28. A method of detecting movement within an autoinjector, the method comprising:

sensing a first electrical state change as a plunger rod moves during a dispensing movement, wherein the plunger rod comprises a region configured to generate one or more first electrical breaks in a first continuous conductive track, and

wherein the dispensing movement of the plunger rod generates the first electrical state change.

29. The method of claim 28, further comprising:

sensing a second electrical state change as a needle guard retracts when an insertion force is applied to insert a needle into a user, wherein the needle guard comprises a first region configured to generate one or more second electrical breaks in a second continuous conductive track, and

wherein the retraction movement of the needle guard generates the second electrical state change.

30. The method of claim 29, further comprising:

sensing a third electrical state change as the needle guard extends when an insertion force is removed after inserting a needle into the user, wherein the needle guard comprises a second region configured to generate one or more third electrical breaks in a third continuous conductive track, and

wherein the extension movement of the needle guard generates the third electrical state change.

31. The method of claim 28, wherein the autoinjector further comprises an audible clicker comprising a deflectable protrusion, and the method further comprises producing one or more audible clicks during the dispensing movement of the plunger rod of the autoinjector by deflecting the deflectable protrusion with the plunger rod

32-33. (canceled)

34. The method of claim 31, wherein the plunger rod comprises a ridged surface configured to contact the deflectable protrusion to cause the deflectable protrusion to deflect during the dispensing movement of the plunger rod.

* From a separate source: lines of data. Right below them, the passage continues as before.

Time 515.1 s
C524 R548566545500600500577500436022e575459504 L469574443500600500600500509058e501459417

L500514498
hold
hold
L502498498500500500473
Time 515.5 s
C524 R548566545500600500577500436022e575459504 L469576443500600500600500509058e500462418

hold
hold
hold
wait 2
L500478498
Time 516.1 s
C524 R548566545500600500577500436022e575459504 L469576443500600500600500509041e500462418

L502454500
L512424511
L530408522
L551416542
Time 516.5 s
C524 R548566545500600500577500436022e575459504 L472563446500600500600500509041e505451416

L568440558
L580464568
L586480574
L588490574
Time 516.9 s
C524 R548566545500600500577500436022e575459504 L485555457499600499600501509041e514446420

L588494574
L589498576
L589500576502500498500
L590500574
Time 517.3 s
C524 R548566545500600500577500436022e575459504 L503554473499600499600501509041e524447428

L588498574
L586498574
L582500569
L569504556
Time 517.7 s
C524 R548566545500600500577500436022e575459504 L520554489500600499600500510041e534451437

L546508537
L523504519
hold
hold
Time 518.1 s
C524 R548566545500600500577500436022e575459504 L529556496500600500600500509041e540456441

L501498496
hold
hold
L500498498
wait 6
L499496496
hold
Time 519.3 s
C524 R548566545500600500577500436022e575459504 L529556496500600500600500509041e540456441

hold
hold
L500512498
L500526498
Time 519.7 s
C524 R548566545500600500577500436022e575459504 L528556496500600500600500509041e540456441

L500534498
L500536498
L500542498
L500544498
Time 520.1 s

35. The method of claim 30, wherein a first sensor is disposed between a proximal end and a distal end of a housing, and wherein the first sensor is configured to detect the first, second, and/or third electrical state change generated by the respective dispensing movement, the retraction movement, and/or the extension movement.

36. The method of claim 35, wherein the first sensor comprises a Near Field Communication (NFC) chip, an NFC coil, or an NFC tag.

37. (canceled)

38. The method of claims 35, further comprising:

sending, via a Near Field Communication module, signals from the first sensor to a mobile device; and

displaying information about the dispensing movement on the mobile device.

39. (canceled)

40. The method of claims 28, further comprising measuring a temperature of medicament within the autoinjector or an ambient temperature within the autoinjector using a temperature sensor.

41. The method of claim 40, further comprising sending, via a Near Field Communication module, signals from the temperature sensor to a mobile device.

42. The method of claim 40, further comprising displaying the temperature of the medicament or the ambient temperature on a mobile device; indicating that the temperature of the medicament or the ambient temperature is above a threshold temperature for use of the autoinjector; or both.

43. A composition comprising lenacapavir or a pharmaceutically accepted salt thereof composition for use in the prevention or treatment of HIV, wherein the composition is administered via the autoinjector of claim 1.

44. Use of lenacapavir or a pharmaceutically accepted salt thereof for the manufacture of a medicament for the prevention or treatment of HIV, wherein the prevention or treatment comprises administering the medicament via the autoinjector of claim 1.